4.2. Limitations and Applicability of the Systematic Review and Meta-Analysis

The high risk of bias in these RCTs was mainly due to inappropriate trial design and selective reporting. Serious inaccuracies are due to the small sample size of the included studies. The included studies were all published in Chinese and unpublished grey literature might not be retrieved, so the existence of publication bias could not be excluded. Therefore, the overall methodological quality of the included studies is low, which reduces the strength of evidence recommendation of this systematic review and meta-analysis. In the future, it is still necessary to carry out more multicenter, large-sample RCTs following the requirements of the SPIRIT 2013 statement (Defining Standard Protocol Items for Clinical Trials) [52] to further verify the conclusions. At the same time, we should pay more attention to the design and evaluation of clinical trials, improve the quality of evidence, use internationally accepted diagnostic criteria, and outcome measures that are closely related to efficacy [53].

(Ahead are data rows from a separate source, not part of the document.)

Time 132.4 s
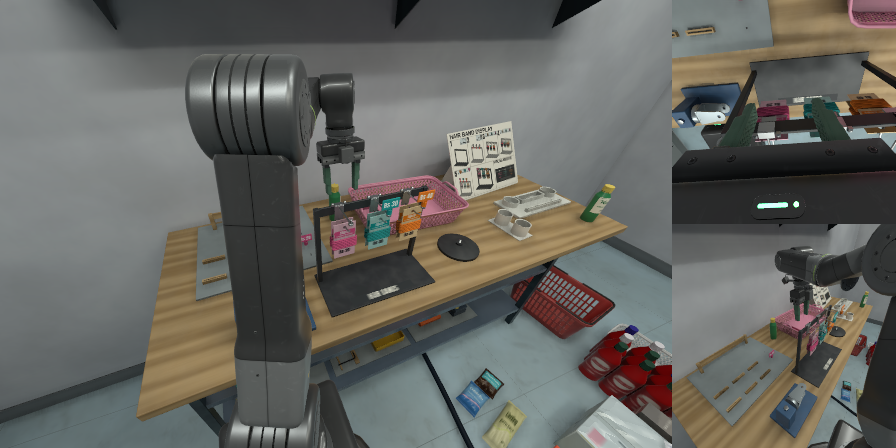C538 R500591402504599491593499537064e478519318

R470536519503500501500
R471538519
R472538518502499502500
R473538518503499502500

Besides, the applicability of meta-analysis results was limited due to the reasons below. On the one hand, the follow-up time of the included RCTs was from one month to 18 months. Considering that the main purpose of our study is to observe whether SP is effective in patients with AS, therefore, the relationship between the follow-up time and the efficacy has not been explored in depth. In the future, more large samples and high-quality RCTs with the same follow-up time will be integrated to provide evidence of the time-effect relationship. On the other hand, in China, the commonly used symptom outcomes are morning stiffness time, the Schober test, chest expansion, occipital wall test, finger-to-ground distance, and 15 m walking time. However, these indicators are easily affected by the subjective consciousness of patients and evaluators. BASDAI and BASFI are internationally recognized symptom scales. As these scales are not widely used and promoted in China, only a few of the included RCTs use them. The unification and standardization of outcomes are important for effective and high-quality information mining based on a large number of clinical trials. Therefore, establishing the core outcome set of various diseases is the first problem that needs to be solved.

4.3. Prospects

Traditional Chinese medicine culture has been passed down in China for thousands of years. Chinese herbal medicine is an important part of traditional Chinese medicine culture. Chinese herbal medicine is not only rich in sources and low in price but also has great potential and research significance in the treatment of various diseases. By looking at the different cost areas within outpatient costs, Kirchhoff et al. found that medication costs played an important role, contributing approximately a third of the overall amount [54]. Currently, tumor necrosis factor inhibitor (TNFi) is a strongly recommended drug for the treatment of adults with active AS, even if an NSAID has been used [12]. However, the high cost of TNFi brings a heavy economic burden to families and society. SP is a Chinese herbal medicine extract, and its production cost is much lower than that of chemical drug synthesis. In the future, it is necessary to evaluate the cost-benefit of SP versus TNFi in the treatment of AS to provide more reliable evidence for further research and clinical decision making.

5. Conclusions

In summary, this study shows that the combination of oral SP on the basis of CPT is more effective than CPT alone and its safety is good in the treatment of AS, which indicates that oral SP could be recommended as a potent and promising adjuvant therapy for AS. However, this study cannot provide evidence for the effect of injectable SP on AS due to few studies. In addition, due to the low methodological quality of the included RCTs and the limitations of the meta-analysis, it is still necessary to carry out more multicenter, large-sample, and high-quality RCTs to further verify the conclusions.